Foucault’ya göre, güdüme dayalı Antik ve Yahudi-Hıristiyan pratikler modern zamanlarda seküler otoriteler tarafından üstlenilmiş; güdücü iktidarın amacı değişmiştir: O artık insanları öbür dünyada Kurtuluş’a yönlendirmeyecek, Kurtuluş’u daha çok bu dünyada sağlayacaktır. Ulus-devletin yükselişiyle birlikte Kurtuluş kavramı din dışı anlamlar kazanmıştır: Sağlık, esenlik, güvenlik vs. bir dizi dünyevi amaç geleneksel ruhbanlığın dinsel amaçlarının yerini alır.

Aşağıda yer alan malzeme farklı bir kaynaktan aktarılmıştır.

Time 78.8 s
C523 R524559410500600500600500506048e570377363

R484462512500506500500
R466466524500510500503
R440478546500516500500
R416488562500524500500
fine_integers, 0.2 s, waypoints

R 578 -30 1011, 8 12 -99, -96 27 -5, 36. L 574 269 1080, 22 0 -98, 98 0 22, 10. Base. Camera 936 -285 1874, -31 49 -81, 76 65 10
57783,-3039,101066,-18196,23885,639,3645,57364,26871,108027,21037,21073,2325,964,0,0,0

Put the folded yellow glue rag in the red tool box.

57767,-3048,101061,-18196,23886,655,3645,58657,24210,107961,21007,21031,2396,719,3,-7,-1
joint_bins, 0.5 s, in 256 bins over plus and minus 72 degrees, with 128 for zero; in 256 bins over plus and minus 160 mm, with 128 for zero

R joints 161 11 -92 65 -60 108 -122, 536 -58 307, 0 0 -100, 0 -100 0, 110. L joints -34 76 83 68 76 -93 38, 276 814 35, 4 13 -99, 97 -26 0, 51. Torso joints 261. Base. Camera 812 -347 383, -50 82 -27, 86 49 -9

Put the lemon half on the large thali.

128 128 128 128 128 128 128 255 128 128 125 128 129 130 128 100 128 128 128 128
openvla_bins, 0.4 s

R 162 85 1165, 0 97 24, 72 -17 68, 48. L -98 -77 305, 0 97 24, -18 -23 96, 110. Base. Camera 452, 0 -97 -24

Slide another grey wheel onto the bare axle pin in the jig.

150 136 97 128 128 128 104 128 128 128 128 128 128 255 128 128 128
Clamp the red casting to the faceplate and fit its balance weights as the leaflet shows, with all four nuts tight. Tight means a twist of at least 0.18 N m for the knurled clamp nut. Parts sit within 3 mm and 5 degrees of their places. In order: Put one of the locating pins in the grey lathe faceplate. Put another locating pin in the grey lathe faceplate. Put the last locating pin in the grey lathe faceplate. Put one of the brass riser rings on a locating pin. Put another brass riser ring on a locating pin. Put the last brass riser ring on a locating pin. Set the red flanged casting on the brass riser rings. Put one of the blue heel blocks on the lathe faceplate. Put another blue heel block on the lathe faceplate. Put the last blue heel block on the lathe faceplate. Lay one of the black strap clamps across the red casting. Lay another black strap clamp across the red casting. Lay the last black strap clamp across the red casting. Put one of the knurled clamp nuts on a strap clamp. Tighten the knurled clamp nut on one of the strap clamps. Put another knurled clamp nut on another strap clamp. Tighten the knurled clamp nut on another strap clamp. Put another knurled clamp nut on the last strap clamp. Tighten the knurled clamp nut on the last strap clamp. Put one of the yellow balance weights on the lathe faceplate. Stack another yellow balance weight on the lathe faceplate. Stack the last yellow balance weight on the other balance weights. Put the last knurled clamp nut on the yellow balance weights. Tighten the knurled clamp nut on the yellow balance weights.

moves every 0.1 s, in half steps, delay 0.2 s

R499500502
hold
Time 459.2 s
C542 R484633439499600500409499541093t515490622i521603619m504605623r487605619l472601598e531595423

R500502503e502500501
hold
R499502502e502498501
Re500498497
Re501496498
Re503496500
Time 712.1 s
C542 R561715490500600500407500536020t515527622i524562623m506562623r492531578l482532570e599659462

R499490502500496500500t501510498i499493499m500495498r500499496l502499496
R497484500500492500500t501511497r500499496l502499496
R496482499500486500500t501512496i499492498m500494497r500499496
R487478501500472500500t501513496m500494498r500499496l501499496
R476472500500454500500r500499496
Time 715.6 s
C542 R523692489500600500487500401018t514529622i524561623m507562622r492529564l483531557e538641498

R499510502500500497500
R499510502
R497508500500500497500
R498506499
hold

Foucault’nun nazarında devlet, antik Yakındoğu’daki güdücü iktidarın modern formunu temsil eder.
Özetleyelim: Üretken kapasitenin görece az gelişmiş olduğu toplumlarda, nüfus sadece iktidar değil servet birikimi anlamına da gelir. Nüfusun çoğalması doğanın üretkenliğinin bir devamıdır. Bu üretkenliğin sınıf iktidarı lehine değerlendirilmesi, yöneten-yönetilen ilişkisini çoban-sürü oyunu üzerinden açıklayan mitolojik-dinsel yorumlara ihtiyaç duyar. Bu türden yorumların geniş kabul gördüğü toplumlarda, örneğin vergisel yükümlülüklerdeki keskin bir artış ya da sosyal medyaya yönelik kısıtlamalar sürünün esenliği içindir. Bunların “Covid-19” ile mücadele kapsamında alınan önlemlerden ilkesel olarak herhangi bir farkı yoktur.
Yöneten-yönetilen ilişkisinin çoban-sürü formunda kurulması, sürünün içinden çobana rakip çıkma ihtimalini de -son tahlilde- bertaraf edecektir.